Her şey beklentilerimizle başlar

Başkaları ve hayatlarımız hakkında beklentiler oluşturduğumuzda, belirli bir mükemmeliyetçilik senaryosu yaratırız. Bu, kurallarımız, arzularımız ve benlik saygısı ihtiyacımızla olmasını istediğimiz şeye dayalı olarak inşa edilmiştir.

Yakında (gerçekçi olmayan) beklentilerimiz o kadar güçlü bir şekilde üzerimize çökecek ki, o anda deneyimlediğimiz şeyle artık duygusal olarak uyumlu değiliz. Ve bu yüzden sert bir iç sesi ve yaşadıklarımızı yargılamada bir uzmanı beslemeye başlarız.

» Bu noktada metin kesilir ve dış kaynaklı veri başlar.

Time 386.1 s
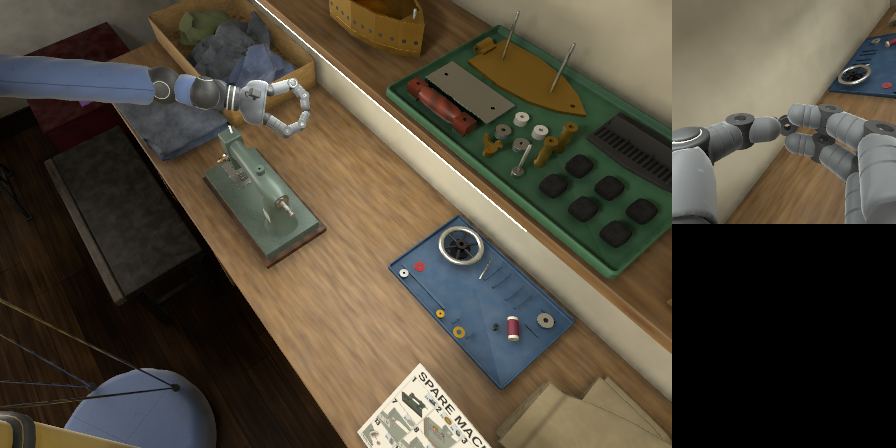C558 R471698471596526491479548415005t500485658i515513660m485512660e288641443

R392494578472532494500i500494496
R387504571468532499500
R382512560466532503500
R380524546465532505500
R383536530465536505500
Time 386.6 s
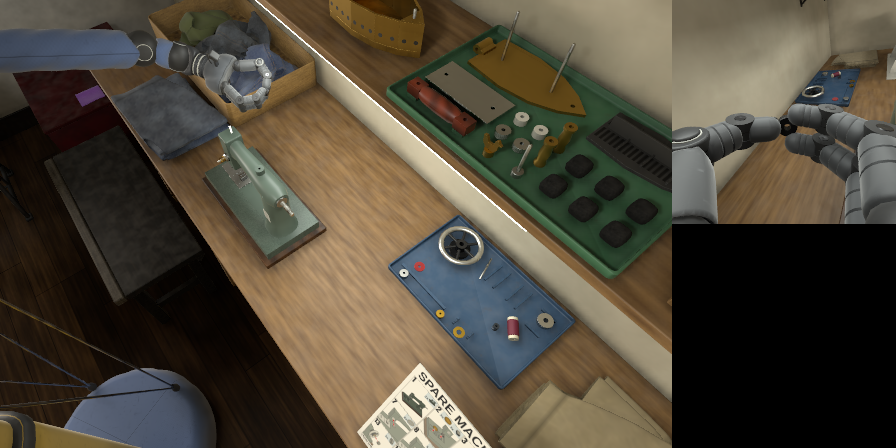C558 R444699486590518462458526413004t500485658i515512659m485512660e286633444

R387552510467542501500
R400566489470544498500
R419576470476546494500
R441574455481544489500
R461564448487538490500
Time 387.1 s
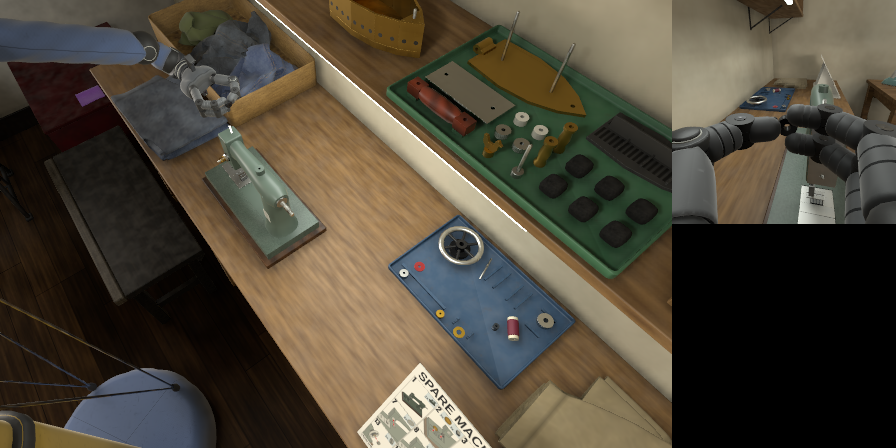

Yıllar geçtikçe, kendimizi bu kalıbı tanımak ve kritik noktalarda kırmak için eğitebiliriz, bu da her şeyi analiz etmeye devam ederken işte daha iyi performans göstermemize izin verir. Diğer insanlar tarafından sürekli olarak hayal kırıklığına uğramaktan vazgeçmemizi kolaylaştıracak.

Ve tabi ki, Yaşadığımız her şeyi yargılamayı bırak, deneyimleri kabul etmek için zihni rahatlatacak gerçekçi olmayan standartlarımıza uymak zorunda kalmadan bir açıklık tavrıyla gelenler.

Yaşadığımız her şeyi yargılamayı bırakın: Bunu başarmanın anahtarları ilk olarak 1ipucu.net Uzmanlardan İpuçları Blog’da yayınlandı.

Hem dış hem de iç tüm sert deneyimlerimizi bırakmak, zenginleştirici deneyimlerle dolu bir yaşam veya önyargı arasındaki farkı yaratabilir. Yaşadıklarımızı acımasızca yargıladığımızda, dolu dolu yaşama fırsatını kaçırırız. Yaşadığımız her şeyi yargılayarak, sürekli ve işe yaramaz bir ruminasyon geliştirme eğilimindeyiz.. Hayatımızda olan her şeye, özellikle de yaşadığımız ve önyargılı fikirlerimize uymayan her şeye gerekçeler, açıklamalar veya […]

Yaşadığımız her şeyi yargılamayı bırakın: Bunu başarmanın anahtarları

HABER HAKKINDA GÖRÜŞ BELİRT
Yorum Yok

Bu yazı yorumlara kapatılmıştır.

Sitemizde yayınlanan haberlerin telif hakları gazete ve haber kaynaklarına aittir. Kopyalanması yasaktır.